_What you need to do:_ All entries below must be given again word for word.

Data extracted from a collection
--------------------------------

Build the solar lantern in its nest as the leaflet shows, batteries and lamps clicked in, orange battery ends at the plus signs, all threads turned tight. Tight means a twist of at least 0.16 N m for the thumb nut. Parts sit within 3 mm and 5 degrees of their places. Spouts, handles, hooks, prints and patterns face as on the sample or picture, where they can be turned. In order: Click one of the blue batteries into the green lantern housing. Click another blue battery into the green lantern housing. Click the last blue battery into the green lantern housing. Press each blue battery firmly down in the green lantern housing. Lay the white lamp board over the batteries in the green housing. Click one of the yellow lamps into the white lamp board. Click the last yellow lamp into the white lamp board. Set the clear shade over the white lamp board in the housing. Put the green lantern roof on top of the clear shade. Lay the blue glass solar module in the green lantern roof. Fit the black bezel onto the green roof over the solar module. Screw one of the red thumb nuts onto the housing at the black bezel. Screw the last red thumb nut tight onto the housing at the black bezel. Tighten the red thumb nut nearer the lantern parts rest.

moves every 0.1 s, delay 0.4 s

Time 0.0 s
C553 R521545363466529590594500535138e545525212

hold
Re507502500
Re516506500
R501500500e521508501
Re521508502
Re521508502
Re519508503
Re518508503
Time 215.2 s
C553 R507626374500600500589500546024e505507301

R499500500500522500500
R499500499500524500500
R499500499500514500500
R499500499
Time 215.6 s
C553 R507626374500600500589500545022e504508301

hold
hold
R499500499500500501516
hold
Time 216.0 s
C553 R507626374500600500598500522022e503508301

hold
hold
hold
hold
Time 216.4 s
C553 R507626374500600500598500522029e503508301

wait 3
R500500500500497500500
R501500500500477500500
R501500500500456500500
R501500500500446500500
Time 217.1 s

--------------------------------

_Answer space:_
Build the solar lantern in its nest as the leaflet shows, batteries and lamps clicked in, orange battery ends at the plus signs, all threads turned tight. Tight means a twist of at least 0.16 N m for the thumb nut. Parts sit within 3 mm and 5 degrees of their places. Spouts, handles, hooks, prints and patterns face as on the sample or picture, where they can be turned. In order: Click one of the blue batteries into the green lantern housing. Click another blue battery into the green lantern housing. Click the last blue battery into the green lantern housing. Press each blue battery firmly down in the green lantern housing. Lay the white lamp board over the batteries in the green housing. Click one of the yellow lamps into the white lamp board. Click the last yellow lamp into the white lamp board. Set the clear shade over the white lamp board in the housing. Put the green lantern roof on top of the clear shade. Lay the blue glass solar module in the green lantern roof. Fit the black bezel onto the green roof over the solar module. Screw one of the red thumb nuts onto the housing at the black bezel. Screw the last red thumb nut tight onto the housing at the black bezel. Tighten the red thumb nut nearer the lantern parts rest.

moves every 0.1 s, delay 0.4 s

Time 0.0 s
C553 R521545363466529590594500535138e545525212

hold
Re507502500
Re516506500
R501500500e521508501
Re521508502
Re521508502
Re519508503
Re518508503
Time 215.2 s
C553 R507626374500600500589500546024e505507301

R499500500500522500500
R499500499500524500500
R499500499500514500500
R499500499
Time 215.6 s
C553 R507626374500600500589500545022e504508301

hold
hold
R499500499500500501516
hold
Time 216.0 s
C553 R507626374500600500598500522022e503508301

hold
hold
hold
hold
Time 216.4 s
C553 R507626374500600500598500522029e503508301

wait 3
R500500500500497500500
R501500500500477500500
R501500500500456500500
R501500500500446500500
Time 217.1 s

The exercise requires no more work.